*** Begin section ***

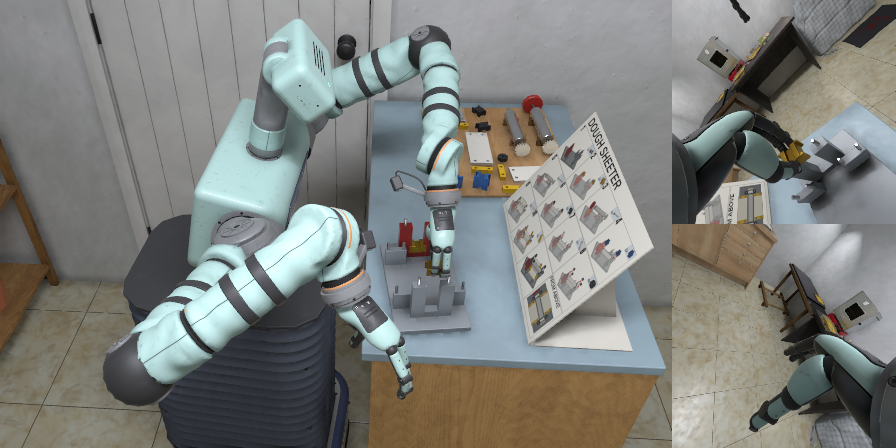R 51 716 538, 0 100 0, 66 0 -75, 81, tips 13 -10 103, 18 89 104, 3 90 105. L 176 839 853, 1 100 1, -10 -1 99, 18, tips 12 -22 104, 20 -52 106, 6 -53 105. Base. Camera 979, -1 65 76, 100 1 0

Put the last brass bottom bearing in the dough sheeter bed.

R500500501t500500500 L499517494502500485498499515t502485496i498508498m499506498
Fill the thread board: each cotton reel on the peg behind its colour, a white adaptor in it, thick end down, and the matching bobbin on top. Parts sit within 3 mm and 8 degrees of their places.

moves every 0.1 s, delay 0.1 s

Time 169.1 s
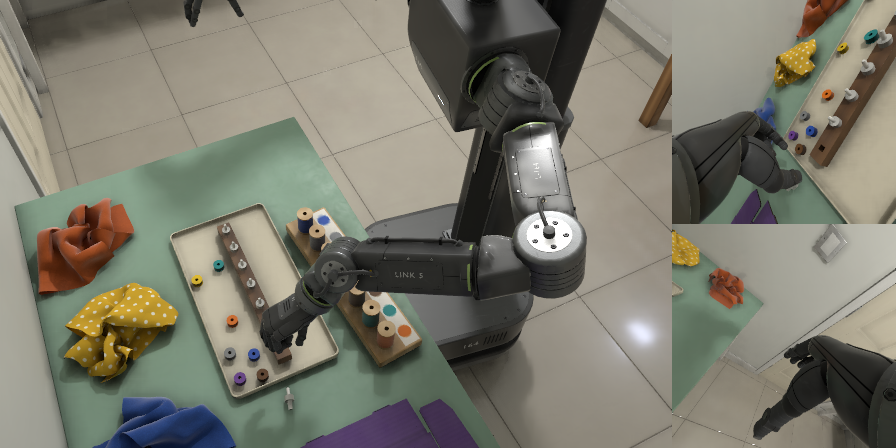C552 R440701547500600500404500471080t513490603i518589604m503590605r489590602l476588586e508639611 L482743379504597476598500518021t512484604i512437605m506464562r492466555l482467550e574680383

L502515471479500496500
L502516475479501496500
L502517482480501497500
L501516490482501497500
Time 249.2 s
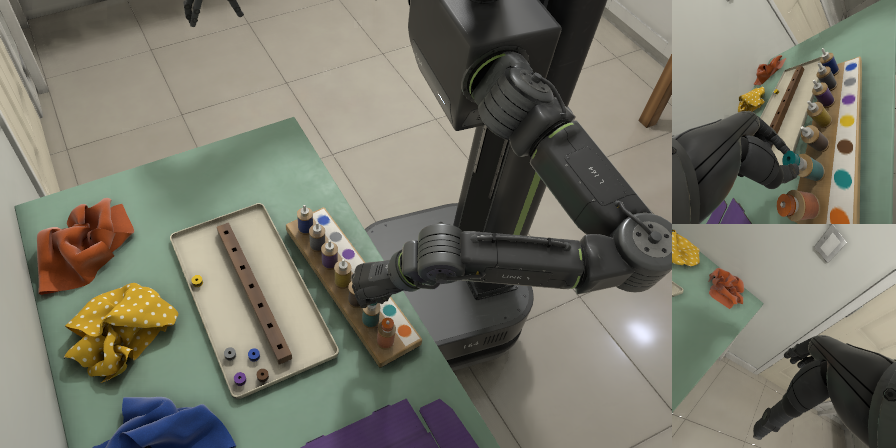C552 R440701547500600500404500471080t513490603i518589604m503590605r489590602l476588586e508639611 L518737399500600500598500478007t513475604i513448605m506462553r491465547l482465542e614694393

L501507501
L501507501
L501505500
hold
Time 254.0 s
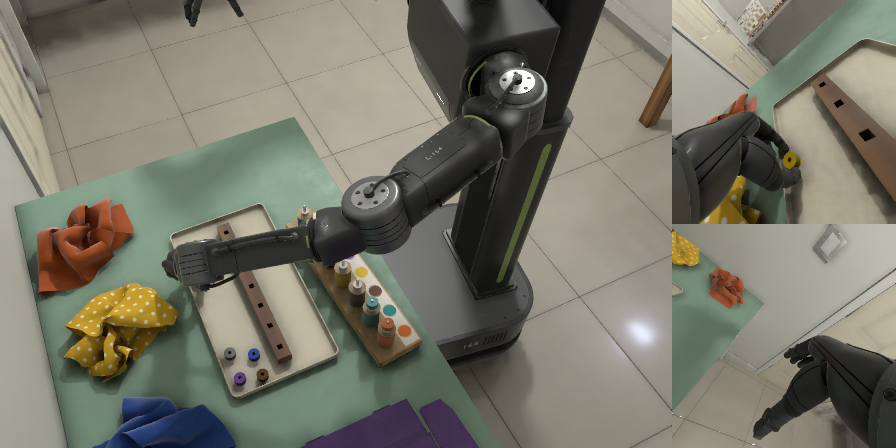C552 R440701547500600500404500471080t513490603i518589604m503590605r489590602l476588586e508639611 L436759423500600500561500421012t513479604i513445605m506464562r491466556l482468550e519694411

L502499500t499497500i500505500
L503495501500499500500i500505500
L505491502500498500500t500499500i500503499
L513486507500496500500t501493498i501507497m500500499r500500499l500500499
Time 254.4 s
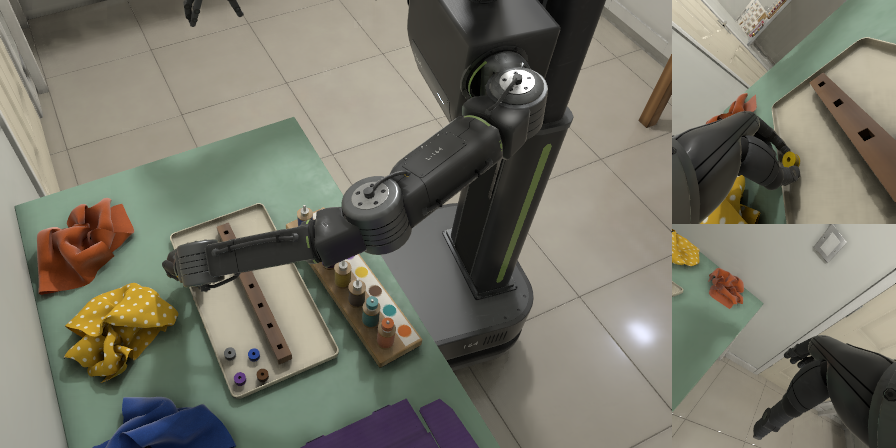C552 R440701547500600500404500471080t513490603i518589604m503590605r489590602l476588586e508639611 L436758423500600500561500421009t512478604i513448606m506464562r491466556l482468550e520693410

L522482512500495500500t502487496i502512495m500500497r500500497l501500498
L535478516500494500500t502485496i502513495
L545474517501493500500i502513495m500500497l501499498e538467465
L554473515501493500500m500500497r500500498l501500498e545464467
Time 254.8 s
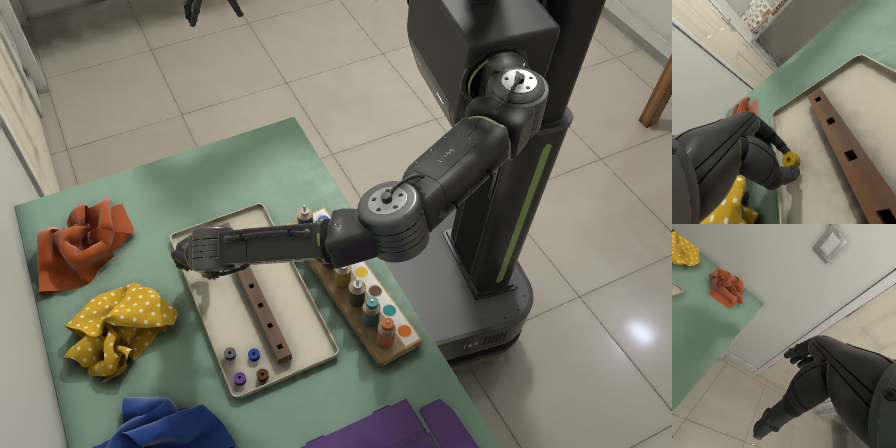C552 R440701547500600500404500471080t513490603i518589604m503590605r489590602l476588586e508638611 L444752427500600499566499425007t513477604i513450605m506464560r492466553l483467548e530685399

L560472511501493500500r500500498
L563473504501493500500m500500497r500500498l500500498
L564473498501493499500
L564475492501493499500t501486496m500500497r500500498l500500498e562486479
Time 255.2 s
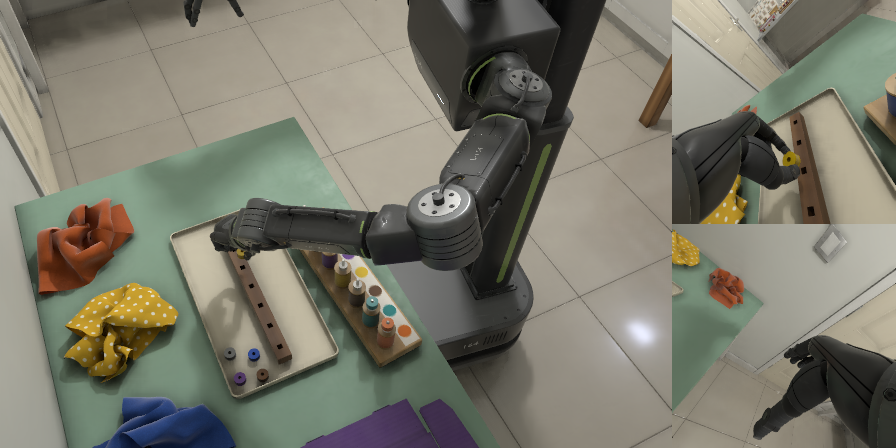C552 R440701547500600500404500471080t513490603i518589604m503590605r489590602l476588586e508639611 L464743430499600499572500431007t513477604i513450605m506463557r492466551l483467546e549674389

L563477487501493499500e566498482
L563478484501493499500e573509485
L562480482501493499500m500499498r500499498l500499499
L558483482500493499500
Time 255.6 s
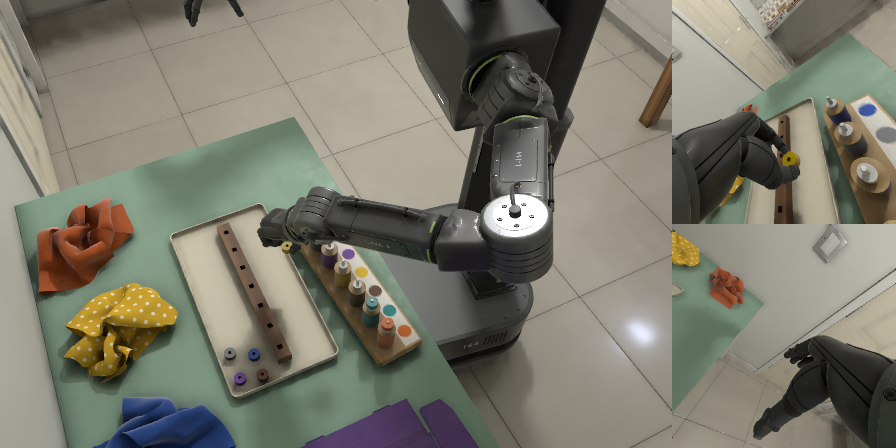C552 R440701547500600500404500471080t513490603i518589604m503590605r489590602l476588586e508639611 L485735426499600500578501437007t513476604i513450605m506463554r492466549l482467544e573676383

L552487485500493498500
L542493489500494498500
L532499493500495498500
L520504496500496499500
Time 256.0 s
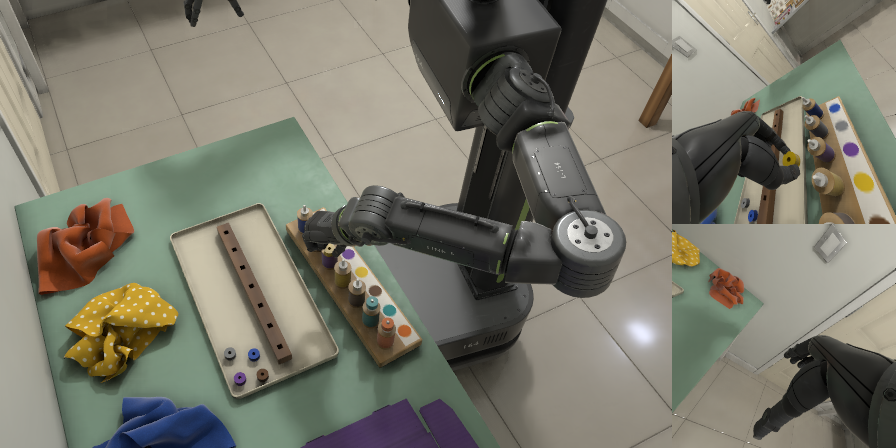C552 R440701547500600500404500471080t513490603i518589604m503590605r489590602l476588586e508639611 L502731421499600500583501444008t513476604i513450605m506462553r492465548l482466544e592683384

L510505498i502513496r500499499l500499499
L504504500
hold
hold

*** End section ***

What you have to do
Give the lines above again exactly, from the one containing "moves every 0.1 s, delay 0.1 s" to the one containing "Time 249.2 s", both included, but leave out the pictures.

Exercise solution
moves every 0.1 s, delay 0.1 s

Time 169.1 s
C552 R440701547500600500404500471080t513490603i518589604m503590605r489590602l476588586e508639611 L482743379504597476598500518021t512484604i512437605m506464562r492466555l482467550e574680383

L502515471479500496500
L502516475479501496500
L502517482480501497500
L501516490482501497500
Time 249.2 s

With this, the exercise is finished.